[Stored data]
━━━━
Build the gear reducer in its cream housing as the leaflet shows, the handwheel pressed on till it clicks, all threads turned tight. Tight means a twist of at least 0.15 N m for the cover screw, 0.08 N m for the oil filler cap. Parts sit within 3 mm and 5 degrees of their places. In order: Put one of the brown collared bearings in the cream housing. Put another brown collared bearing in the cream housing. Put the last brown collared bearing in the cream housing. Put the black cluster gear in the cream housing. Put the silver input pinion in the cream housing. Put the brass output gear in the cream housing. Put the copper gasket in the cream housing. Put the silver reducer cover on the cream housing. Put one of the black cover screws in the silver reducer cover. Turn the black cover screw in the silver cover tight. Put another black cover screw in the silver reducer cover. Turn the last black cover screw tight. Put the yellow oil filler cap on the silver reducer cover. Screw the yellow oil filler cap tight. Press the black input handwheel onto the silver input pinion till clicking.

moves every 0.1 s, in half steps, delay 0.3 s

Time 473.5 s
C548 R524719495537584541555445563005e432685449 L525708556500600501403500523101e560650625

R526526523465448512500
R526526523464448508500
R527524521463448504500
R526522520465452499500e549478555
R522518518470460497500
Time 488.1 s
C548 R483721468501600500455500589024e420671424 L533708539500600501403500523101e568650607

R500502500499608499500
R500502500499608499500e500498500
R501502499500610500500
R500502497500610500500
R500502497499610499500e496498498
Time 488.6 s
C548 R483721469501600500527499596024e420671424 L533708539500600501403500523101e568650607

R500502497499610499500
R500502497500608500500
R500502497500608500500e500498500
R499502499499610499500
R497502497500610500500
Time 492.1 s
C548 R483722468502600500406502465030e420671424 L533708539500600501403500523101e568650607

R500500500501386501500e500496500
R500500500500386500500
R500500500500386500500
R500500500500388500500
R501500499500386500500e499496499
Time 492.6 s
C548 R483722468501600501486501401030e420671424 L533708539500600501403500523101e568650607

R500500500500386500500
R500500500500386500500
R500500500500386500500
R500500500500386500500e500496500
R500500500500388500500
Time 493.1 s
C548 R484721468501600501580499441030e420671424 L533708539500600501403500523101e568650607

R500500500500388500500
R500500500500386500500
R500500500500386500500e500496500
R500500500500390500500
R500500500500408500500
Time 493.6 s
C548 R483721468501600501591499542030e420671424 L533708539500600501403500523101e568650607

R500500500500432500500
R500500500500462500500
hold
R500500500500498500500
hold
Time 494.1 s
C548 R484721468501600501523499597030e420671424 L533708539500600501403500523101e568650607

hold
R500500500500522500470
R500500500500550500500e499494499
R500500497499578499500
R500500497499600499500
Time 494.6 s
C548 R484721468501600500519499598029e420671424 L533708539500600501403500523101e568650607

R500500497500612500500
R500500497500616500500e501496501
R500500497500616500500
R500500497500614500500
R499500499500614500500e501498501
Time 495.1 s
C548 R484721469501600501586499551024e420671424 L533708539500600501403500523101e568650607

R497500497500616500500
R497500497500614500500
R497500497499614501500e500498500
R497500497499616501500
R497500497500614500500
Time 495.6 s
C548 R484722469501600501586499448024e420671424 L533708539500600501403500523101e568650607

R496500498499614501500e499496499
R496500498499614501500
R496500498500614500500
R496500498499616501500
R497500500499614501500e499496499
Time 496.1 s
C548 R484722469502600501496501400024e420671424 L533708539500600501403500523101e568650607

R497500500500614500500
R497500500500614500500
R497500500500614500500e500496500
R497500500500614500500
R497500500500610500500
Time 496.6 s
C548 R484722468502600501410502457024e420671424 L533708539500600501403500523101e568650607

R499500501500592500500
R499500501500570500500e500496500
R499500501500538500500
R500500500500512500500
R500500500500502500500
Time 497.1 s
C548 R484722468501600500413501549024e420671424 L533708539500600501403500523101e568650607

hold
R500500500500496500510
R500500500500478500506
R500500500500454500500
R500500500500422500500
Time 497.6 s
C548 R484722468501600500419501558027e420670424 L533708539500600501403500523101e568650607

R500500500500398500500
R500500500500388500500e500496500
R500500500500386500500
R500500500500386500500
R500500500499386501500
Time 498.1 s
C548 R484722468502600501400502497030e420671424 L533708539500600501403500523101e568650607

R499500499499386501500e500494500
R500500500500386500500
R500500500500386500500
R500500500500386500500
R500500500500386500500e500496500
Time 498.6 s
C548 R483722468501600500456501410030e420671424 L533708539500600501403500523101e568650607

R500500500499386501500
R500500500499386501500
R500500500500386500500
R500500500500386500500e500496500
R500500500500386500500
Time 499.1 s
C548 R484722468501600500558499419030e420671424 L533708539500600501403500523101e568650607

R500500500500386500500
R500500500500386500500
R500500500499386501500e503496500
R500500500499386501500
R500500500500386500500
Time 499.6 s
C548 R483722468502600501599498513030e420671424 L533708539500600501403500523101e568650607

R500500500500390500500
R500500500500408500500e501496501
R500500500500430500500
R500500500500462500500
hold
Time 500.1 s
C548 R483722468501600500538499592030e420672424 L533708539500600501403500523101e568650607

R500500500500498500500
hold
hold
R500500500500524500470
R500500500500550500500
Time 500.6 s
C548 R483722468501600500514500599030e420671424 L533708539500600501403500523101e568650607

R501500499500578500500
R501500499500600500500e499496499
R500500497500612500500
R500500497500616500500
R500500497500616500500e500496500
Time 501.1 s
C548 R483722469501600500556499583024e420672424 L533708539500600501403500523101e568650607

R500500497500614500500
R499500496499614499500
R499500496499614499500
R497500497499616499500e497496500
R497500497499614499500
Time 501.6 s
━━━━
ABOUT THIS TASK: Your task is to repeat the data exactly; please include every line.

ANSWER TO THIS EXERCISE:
Build the gear reducer in its cream housing as the leaflet shows, the handwheel pressed on till it clicks, all threads turned tight. Tight means a twist of at least 0.15 N m for the cover screw, 0.08 N m for the oil filler cap. Parts sit within 3 mm and 5 degrees of their places. In order: Put one of the brown collared bearings in the cream housing. Put another brown collared bearing in the cream housing. Put the last brown collared bearing in the cream housing. Put the black cluster gear in the cream housing. Put the silver input pinion in the cream housing. Put the brass output gear in the cream housing. Put the copper gasket in the cream housing. Put the silver reducer cover on the cream housing. Put one of the black cover screws in the silver reducer cover. Turn the black cover screw in the silver cover tight. Put another black cover screw in the silver reducer cover. Turn the last black cover screw tight. Put the yellow oil filler cap on the silver reducer cover. Screw the yellow oil filler cap tight. Press the black input handwheel onto the silver input pinion till clicking.

moves every 0.1 s, in half steps, delay 0.3 s

Time 473.5 s
C548 R524719495537584541555445563005e432685449 L525708556500600501403500523101e560650625

R526526523465448512500
R526526523464448508500
R527524521463448504500
R526522520465452499500e549478555
R522518518470460497500
Time 488.1 s
C548 R483721468501600500455500589024e420671424 L533708539500600501403500523101e568650607

R500502500499608499500
R500502500499608499500e500498500
R501502499500610500500
R500502497500610500500
R500502497499610499500e496498498
Time 488.6 s
C548 R483721469501600500527499596024e420671424 L533708539500600501403500523101e568650607

R500502497499610499500
R500502497500608500500
R500502497500608500500e500498500
R499502499499610499500
R497502497500610500500
Time 492.1 s
C548 R483722468502600500406502465030e420671424 L533708539500600501403500523101e568650607

R500500500501386501500e500496500
R500500500500386500500
R500500500500386500500
R500500500500388500500
R501500499500386500500e499496499
Time 492.6 s
C548 R483722468501600501486501401030e420671424 L533708539500600501403500523101e568650607

R500500500500386500500
R500500500500386500500
R500500500500386500500
R500500500500386500500e500496500
R500500500500388500500
Time 493.1 s
C548 R484721468501600501580499441030e420671424 L533708539500600501403500523101e568650607

R500500500500388500500
R500500500500386500500
R500500500500386500500e500496500
R500500500500390500500
R500500500500408500500
Time 493.6 s
C548 R483721468501600501591499542030e420671424 L533708539500600501403500523101e568650607

R500500500500432500500
R500500500500462500500
hold
R500500500500498500500
hold
Time 494.1 s
C548 R484721468501600501523499597030e420671424 L533708539500600501403500523101e568650607

hold
R500500500500522500470
R500500500500550500500e499494499
R500500497499578499500
R500500497499600499500
Time 494.6 s
C548 R484721468501600500519499598029e420671424 L533708539500600501403500523101e568650607

R500500497500612500500
R500500497500616500500e501496501
R500500497500616500500
R500500497500614500500
R499500499500614500500e501498501
Time 495.1 s
C548 R484721469501600501586499551024e420671424 L533708539500600501403500523101e568650607

R497500497500616500500
R497500497500614500500
R497500497499614501500e500498500
R497500497499616501500
R497500497500614500500
Time 495.6 s
C548 R484722469501600501586499448024e420671424 L533708539500600501403500523101e568650607

R496500498499614501500e499496499
R496500498499614501500
R496500498500614500500
R496500498499616501500
R497500500499614501500e499496499
Time 496.1 s
C548 R484722469502600501496501400024e420671424 L533708539500600501403500523101e568650607

R497500500500614500500
R497500500500614500500
R497500500500614500500e500496500
R497500500500614500500
R497500500500610500500
Time 496.6 s
C548 R484722468502600501410502457024e420671424 L533708539500600501403500523101e568650607

R499500501500592500500
R499500501500570500500e500496500
R499500501500538500500
R500500500500512500500
R500500500500502500500
Time 497.1 s
C548 R484722468501600500413501549024e420671424 L533708539500600501403500523101e568650607

hold
R500500500500496500510
R500500500500478500506
R500500500500454500500
R500500500500422500500
Time 497.6 s
C548 R484722468501600500419501558027e420670424 L533708539500600501403500523101e568650607

R500500500500398500500
R500500500500388500500e500496500
R500500500500386500500
R500500500500386500500
R500500500499386501500
Time 498.1 s
C548 R484722468502600501400502497030e420671424 L533708539500600501403500523101e568650607

R499500499499386501500e500494500
R500500500500386500500
R500500500500386500500
R500500500500386500500
R500500500500386500500e500496500
Time 498.6 s
C548 R483722468501600500456501410030e420671424 L533708539500600501403500523101e568650607

R500500500499386501500
R500500500499386501500
R500500500500386500500
R500500500500386500500e500496500
R500500500500386500500
Time 499.1 s
C548 R484722468501600500558499419030e420671424 L533708539500600501403500523101e568650607

R500500500500386500500
R500500500500386500500
R500500500499386501500e503496500
R500500500499386501500
R500500500500386500500
Time 499.6 s
C548 R483722468502600501599498513030e420671424 L533708539500600501403500523101e568650607

R500500500500390500500
R500500500500408500500e501496501
R500500500500430500500
R500500500500462500500
hold
Time 500.1 s
C548 R483722468501600500538499592030e420672424 L533708539500600501403500523101e568650607

R500500500500498500500
hold
hold
R500500500500524500470
R500500500500550500500
Time 500.6 s
C548 R483722468501600500514500599030e420671424 L533708539500600501403500523101e568650607

R501500499500578500500
R501500499500600500500e499496499
R500500497500612500500
R500500497500616500500
R500500497500616500500e500496500
Time 501.1 s
C548 R483722469501600500556499583024e420672424 L533708539500600501403500523101e568650607

R500500497500614500500
R499500496499614499500
R499500496499614499500
R497500497499616499500e497496500
R497500497499614499500
Time 501.6 s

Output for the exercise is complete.